Ocklawaha River, Florida

The 30 September 1968 completion of Rodman Dam caused the loss of 21 river miles of free-flowing riverine ecosystem. Florida's peninsula was blessed by the Creator with thousands of lakes but very few swift-flowing streams of any considerable length. The 'pre-Rodman Dam' 56-mile long 'Silver-Ocklawaha River' was unique in this state by virtue of having one of the world's greatest-flow 1st magnitude artesian spring groups (73 degree F Silver Springs) as its supreme headwaters with unimpeded access for fish and other aquatic life--located more than 50 miles above tidewater influence.

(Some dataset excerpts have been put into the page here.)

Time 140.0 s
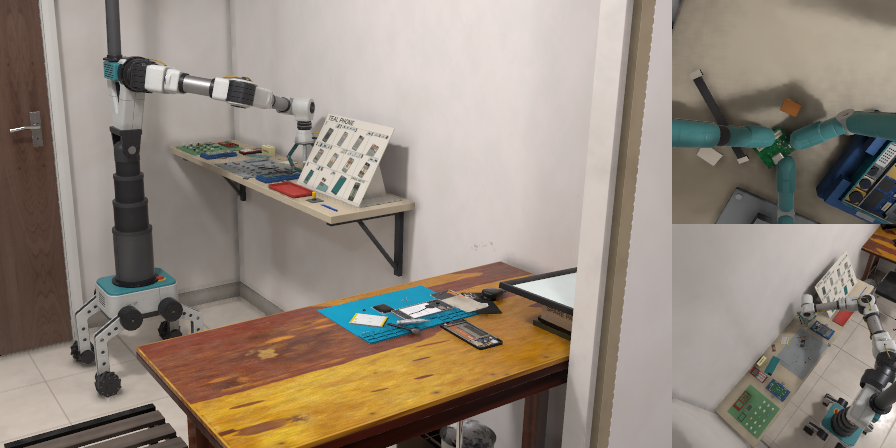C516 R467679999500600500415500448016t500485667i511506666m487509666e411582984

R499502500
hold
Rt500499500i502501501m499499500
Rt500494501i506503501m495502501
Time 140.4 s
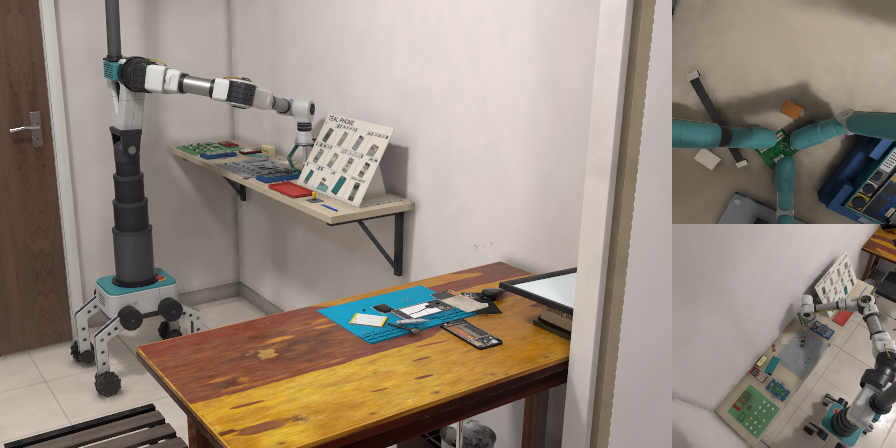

So, what did they build that

So, what did they build that one for?

Ocklawaha River striped bass fishing back in 1955

Read this Fred Langworthy report that appeared in the Daytona Beach Sunday News-Journal newspaper (28 August 1955, page 14):
http://news.google.com/newspapers?id=kYUfAAAAIBAJ&sjid=qswEAAAAIBAJ&pg=1...

Striped Bass of the Ocklawaha River, Florida

Largemouth bass exist and naturally reproduce in all of Florida's 67 counties. Trophy largemouth bass (10-lbs and over) are caught from time to time statewide.

Striped bass, however, have a completely different life history. Back in 1961 fishery biologists determined that only two river systems in Florida--the Apalachicola-Chipola and the St. Johns-Ocklawaha--contained naturally reproducing stocks of native striped bass. Stripers in Florida are riverine fish which require about 50 miles of cool, free and swift-flowing large streams for successful spawning. Adult striped bass, which can weigh beyond 30 lbs, also require closeby access to water temperatures no greater than 80 F (such as artesian springs). Rodman Dam reduced the spring-fed, swift-flowing Ocklawaha River upstream from the tidal St. Johns River estuary to a length unsuitable for striper spawning. Since 1970 the St. Johns River basin has been stocked with hatchery produced striped bass. No other tributary streams of the St. Johns River meet the stripers' strict spawning requirements.